3 0.5*(17 - 12.5) + 12.4 = 14.75 2010-05-13

Instead of implementing UDF in Java, I'm thinking if just by using Hive SQL build in functions can I get the same results. I think LAG function should be applied here, but I'm really not good at database... So am I in the right direction? Is there a Hive SQL like way to do this?

Thanks a lot!!

Answer

This is a little complicated, because the coefficients for the first two numbers are always the same, as you have described the problem. I would be inclined to do this:

```
select v.*,
sum(power(2, n)*val) over (order by id) / sum(power(2, n) over (order by id)
from (select v.*, row_number() over (order by id) - 1 as n
from vals
) v
```

However, this gives the results as 10, 13.33, and 15.42. Relative to what you want, it is underweighting the first value.
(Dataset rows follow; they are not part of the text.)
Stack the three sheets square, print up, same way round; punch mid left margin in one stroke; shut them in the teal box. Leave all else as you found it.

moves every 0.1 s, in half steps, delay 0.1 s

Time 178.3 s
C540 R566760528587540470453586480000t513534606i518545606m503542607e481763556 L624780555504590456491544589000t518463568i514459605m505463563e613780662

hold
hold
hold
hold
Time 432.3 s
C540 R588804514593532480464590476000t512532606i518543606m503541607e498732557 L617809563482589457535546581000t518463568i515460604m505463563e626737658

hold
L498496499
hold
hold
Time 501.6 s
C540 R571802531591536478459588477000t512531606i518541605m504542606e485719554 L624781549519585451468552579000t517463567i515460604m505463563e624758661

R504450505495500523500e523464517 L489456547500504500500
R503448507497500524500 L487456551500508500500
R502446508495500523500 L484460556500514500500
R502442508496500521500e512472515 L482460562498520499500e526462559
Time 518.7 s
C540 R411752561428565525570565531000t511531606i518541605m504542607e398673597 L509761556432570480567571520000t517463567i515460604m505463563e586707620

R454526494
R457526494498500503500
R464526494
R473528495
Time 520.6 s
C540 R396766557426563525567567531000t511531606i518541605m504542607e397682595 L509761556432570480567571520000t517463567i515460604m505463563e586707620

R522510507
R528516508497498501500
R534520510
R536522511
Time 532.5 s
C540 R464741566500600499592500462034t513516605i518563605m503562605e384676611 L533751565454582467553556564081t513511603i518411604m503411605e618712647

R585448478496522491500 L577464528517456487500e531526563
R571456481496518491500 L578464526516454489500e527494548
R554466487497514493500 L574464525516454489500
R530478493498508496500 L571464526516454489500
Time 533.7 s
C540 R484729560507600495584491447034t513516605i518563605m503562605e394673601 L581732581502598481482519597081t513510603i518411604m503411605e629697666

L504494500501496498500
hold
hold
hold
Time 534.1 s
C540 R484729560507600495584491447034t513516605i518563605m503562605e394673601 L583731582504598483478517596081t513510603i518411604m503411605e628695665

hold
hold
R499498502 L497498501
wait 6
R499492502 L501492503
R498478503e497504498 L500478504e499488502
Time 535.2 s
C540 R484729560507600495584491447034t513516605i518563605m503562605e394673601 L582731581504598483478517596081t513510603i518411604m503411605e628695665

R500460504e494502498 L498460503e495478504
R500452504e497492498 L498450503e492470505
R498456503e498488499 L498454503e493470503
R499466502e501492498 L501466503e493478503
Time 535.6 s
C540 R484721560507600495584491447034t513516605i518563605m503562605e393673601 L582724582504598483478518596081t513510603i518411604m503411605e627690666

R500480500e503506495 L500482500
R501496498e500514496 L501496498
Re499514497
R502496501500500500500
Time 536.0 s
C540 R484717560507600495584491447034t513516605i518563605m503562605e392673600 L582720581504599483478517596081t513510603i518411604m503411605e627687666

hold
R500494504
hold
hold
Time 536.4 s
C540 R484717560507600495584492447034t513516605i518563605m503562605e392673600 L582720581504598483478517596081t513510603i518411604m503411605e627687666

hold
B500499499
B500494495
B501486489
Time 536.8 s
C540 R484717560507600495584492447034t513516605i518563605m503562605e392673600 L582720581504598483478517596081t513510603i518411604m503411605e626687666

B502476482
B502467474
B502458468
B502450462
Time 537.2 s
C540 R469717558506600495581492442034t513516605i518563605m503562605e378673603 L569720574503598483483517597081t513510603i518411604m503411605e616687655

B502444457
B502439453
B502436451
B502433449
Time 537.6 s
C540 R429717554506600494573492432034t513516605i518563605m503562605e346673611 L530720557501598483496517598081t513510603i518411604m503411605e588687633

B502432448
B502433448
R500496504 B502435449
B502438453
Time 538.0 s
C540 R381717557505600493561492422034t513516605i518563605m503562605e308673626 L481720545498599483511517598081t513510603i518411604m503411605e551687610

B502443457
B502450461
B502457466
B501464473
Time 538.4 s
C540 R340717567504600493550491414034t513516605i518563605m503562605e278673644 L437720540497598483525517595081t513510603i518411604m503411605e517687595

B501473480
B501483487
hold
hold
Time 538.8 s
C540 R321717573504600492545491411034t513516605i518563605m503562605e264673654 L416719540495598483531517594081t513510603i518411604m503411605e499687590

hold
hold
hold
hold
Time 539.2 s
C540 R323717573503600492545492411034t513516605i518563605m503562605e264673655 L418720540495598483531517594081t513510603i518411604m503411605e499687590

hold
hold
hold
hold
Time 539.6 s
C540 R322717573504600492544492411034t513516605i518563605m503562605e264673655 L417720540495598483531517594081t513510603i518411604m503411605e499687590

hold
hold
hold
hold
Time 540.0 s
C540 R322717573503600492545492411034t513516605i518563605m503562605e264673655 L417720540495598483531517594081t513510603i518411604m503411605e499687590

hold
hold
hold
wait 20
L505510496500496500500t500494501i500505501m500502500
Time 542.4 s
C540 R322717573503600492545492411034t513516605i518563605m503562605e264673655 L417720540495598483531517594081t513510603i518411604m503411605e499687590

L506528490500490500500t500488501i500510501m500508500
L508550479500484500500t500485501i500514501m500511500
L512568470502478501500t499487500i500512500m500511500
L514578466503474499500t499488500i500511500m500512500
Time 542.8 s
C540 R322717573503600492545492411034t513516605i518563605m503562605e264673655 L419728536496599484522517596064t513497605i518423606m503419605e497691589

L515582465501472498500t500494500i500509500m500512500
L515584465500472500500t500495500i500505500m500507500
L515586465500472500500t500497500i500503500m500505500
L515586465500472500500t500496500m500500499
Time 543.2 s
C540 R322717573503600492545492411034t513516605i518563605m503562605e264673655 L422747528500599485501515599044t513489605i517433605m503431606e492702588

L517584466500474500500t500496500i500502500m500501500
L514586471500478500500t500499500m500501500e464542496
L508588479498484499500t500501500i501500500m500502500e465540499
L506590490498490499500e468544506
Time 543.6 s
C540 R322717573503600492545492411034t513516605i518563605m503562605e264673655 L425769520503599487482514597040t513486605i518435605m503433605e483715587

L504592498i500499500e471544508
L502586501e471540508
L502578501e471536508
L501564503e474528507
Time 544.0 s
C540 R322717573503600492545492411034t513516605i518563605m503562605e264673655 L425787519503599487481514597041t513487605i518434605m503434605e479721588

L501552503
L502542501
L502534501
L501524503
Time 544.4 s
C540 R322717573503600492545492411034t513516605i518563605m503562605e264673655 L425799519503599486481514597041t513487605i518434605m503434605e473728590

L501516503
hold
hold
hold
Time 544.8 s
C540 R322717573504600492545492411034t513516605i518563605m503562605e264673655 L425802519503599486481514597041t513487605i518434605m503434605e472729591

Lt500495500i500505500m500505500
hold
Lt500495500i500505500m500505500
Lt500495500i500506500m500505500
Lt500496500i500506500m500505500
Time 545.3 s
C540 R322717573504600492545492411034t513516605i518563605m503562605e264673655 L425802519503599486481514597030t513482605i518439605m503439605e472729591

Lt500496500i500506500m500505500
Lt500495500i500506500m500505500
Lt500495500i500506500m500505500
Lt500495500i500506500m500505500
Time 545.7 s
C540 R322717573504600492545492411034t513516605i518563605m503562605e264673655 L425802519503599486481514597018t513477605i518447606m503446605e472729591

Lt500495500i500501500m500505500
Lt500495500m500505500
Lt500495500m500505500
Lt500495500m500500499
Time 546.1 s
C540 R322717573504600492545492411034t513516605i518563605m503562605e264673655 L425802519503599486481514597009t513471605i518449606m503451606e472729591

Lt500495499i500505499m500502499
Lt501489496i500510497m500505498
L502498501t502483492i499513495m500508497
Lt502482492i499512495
This is readily fixed by adding it in:

```
select v.*,
(max(case when n = 0 then val else 0 end) over (order by id) +
sum(power(2, n)*val) over (order by id)
) / (1 + sum(power(2, n)) over (order by id)
from (select v.*, row_number() over (order by id) - 1 as n
from vals v
) v
```

Here is a SQL Fiddle using Oracle that demonstrates the code. I'm not 100% sure if the numeric functions have the same names in Hive but they should be something similar. Also, if your sequences are large, you run the risk of numeric overflow using this particular code.